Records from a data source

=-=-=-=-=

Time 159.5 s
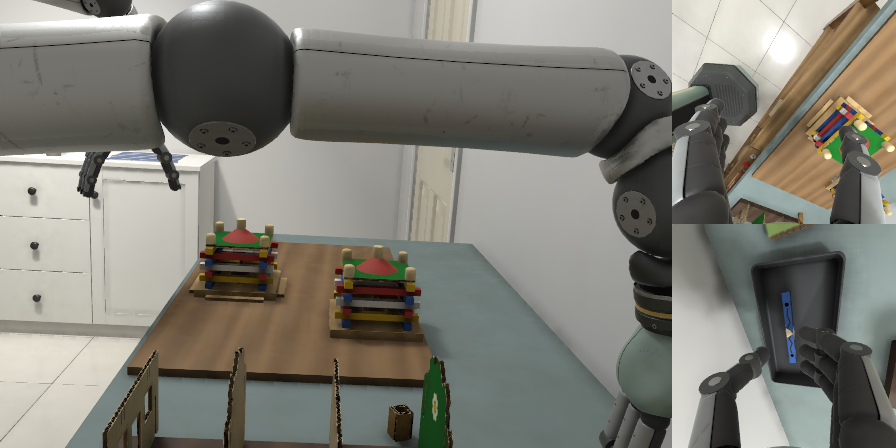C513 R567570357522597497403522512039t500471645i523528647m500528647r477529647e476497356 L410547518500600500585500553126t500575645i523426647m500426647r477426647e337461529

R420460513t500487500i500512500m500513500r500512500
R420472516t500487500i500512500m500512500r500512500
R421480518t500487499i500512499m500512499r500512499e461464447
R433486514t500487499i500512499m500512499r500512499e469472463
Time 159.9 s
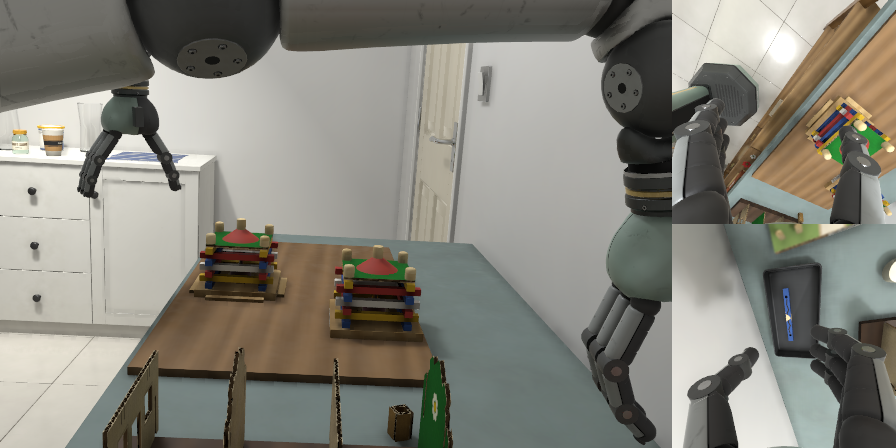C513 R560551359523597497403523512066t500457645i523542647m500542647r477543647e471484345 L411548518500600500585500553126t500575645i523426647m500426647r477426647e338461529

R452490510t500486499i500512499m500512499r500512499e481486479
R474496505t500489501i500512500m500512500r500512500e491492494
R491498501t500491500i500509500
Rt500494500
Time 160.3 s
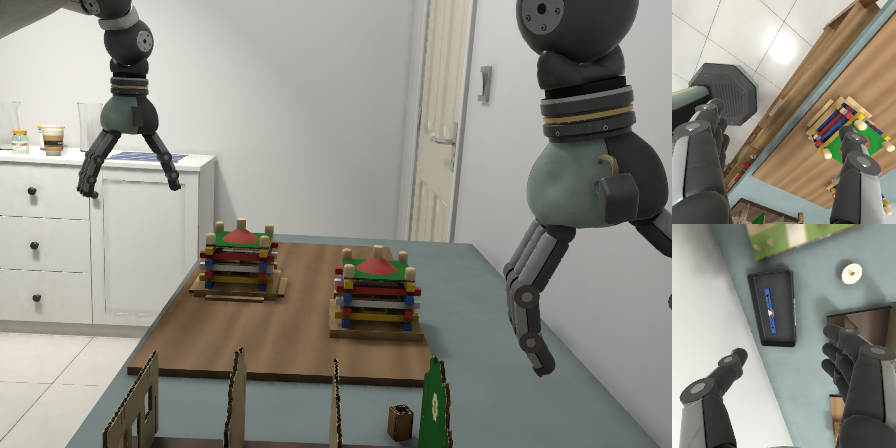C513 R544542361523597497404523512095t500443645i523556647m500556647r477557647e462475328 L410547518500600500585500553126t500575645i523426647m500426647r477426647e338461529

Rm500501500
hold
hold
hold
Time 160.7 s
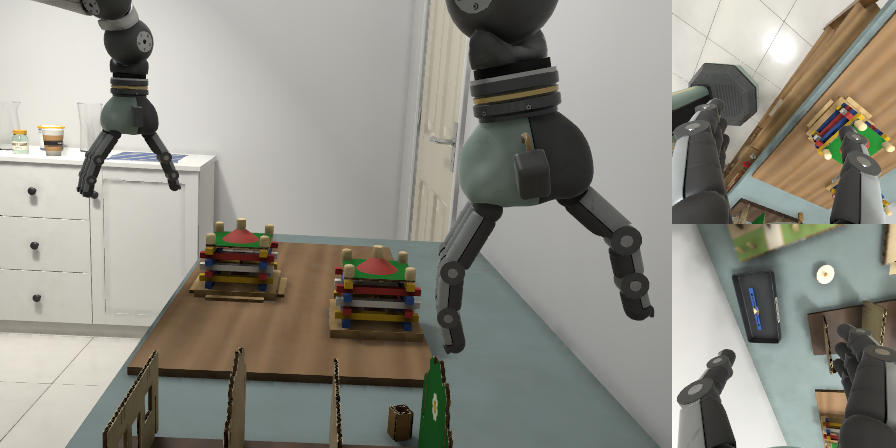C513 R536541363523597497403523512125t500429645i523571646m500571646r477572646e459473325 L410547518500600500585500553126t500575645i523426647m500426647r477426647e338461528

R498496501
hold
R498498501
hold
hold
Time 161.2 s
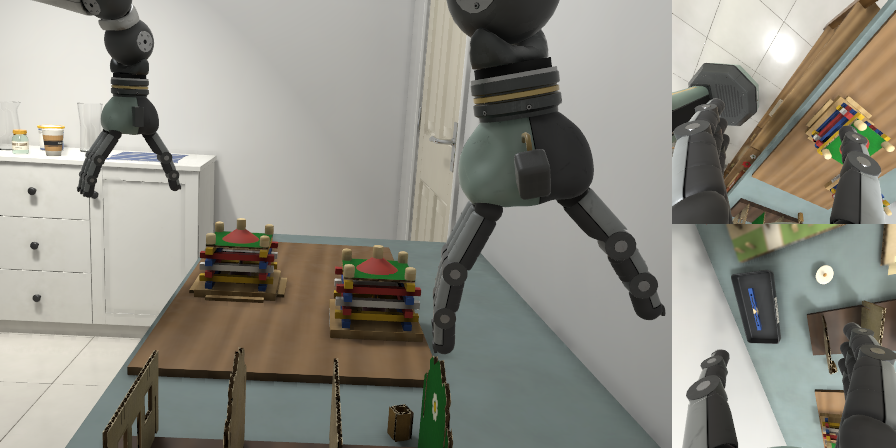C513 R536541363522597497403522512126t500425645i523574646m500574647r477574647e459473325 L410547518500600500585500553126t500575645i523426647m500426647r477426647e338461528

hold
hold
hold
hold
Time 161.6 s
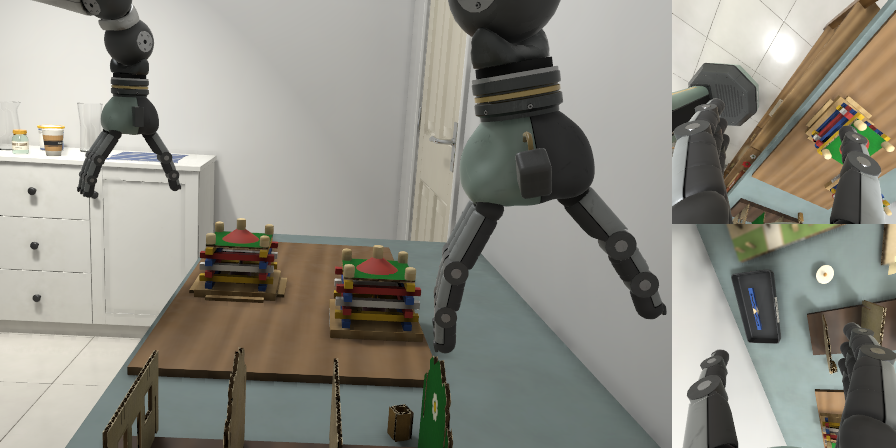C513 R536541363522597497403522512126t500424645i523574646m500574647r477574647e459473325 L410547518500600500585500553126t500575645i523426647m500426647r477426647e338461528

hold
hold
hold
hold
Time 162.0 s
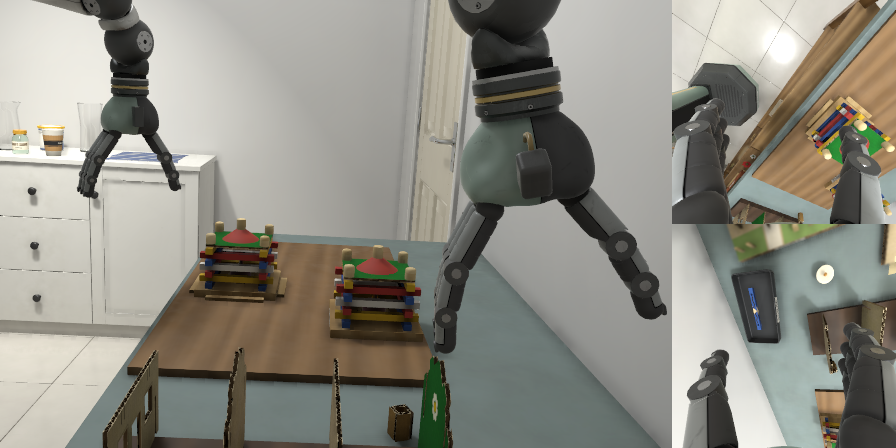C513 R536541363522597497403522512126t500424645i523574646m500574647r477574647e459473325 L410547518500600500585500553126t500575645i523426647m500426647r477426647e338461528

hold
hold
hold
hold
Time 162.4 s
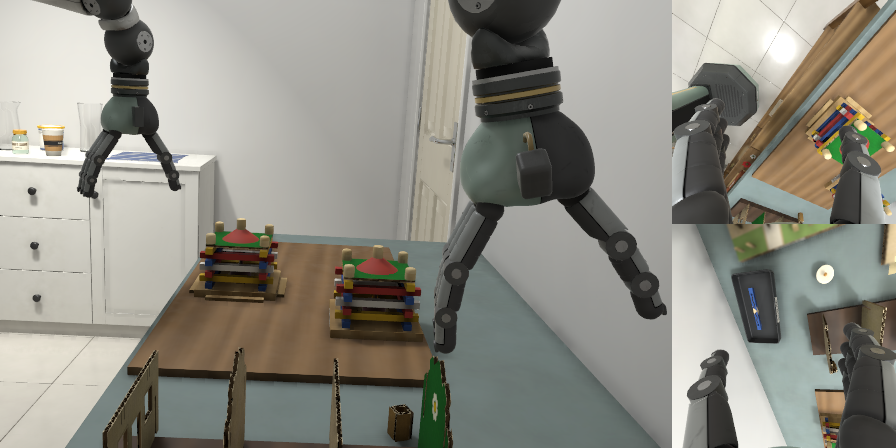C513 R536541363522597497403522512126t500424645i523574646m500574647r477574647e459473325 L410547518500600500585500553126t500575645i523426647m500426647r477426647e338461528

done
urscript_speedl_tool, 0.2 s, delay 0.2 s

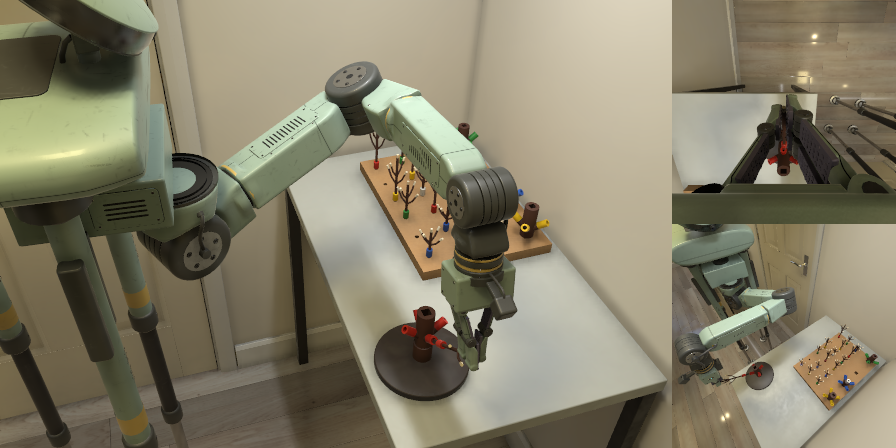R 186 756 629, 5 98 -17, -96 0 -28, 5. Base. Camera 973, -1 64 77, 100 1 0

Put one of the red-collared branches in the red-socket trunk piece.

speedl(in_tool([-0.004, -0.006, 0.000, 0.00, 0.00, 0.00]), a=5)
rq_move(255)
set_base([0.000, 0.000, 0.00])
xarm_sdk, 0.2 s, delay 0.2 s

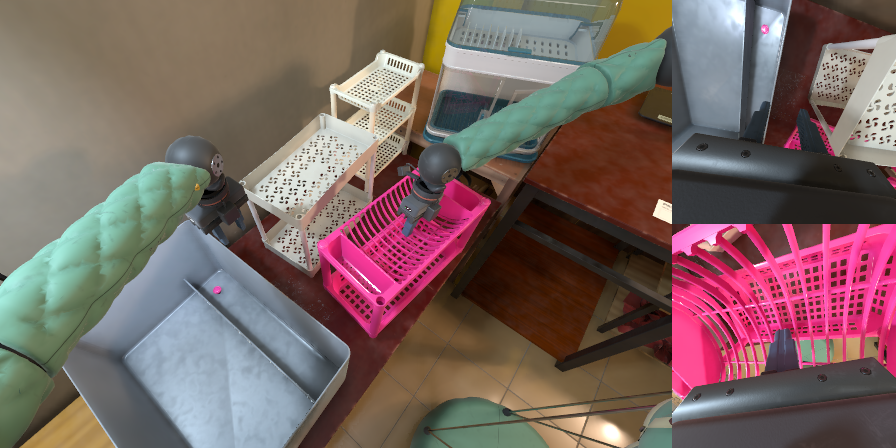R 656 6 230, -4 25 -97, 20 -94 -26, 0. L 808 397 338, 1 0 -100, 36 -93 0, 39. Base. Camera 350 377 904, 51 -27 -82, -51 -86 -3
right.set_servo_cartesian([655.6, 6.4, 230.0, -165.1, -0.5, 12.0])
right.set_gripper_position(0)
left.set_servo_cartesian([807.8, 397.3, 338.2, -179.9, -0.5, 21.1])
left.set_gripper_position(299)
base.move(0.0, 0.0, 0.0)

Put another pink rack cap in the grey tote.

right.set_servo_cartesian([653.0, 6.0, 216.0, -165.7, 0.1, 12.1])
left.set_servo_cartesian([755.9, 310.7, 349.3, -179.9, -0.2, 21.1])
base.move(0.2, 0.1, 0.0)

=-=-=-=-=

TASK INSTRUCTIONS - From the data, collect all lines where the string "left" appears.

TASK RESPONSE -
left.set_servo_cartesian([807.8, 397.3, 338.2, -179.9, -0.5, 21.1])
left.set_gripper_position(299)
left.set_servo_cartesian([755.9, 310.7, 349.3, -179.9, -0.2, 21.1])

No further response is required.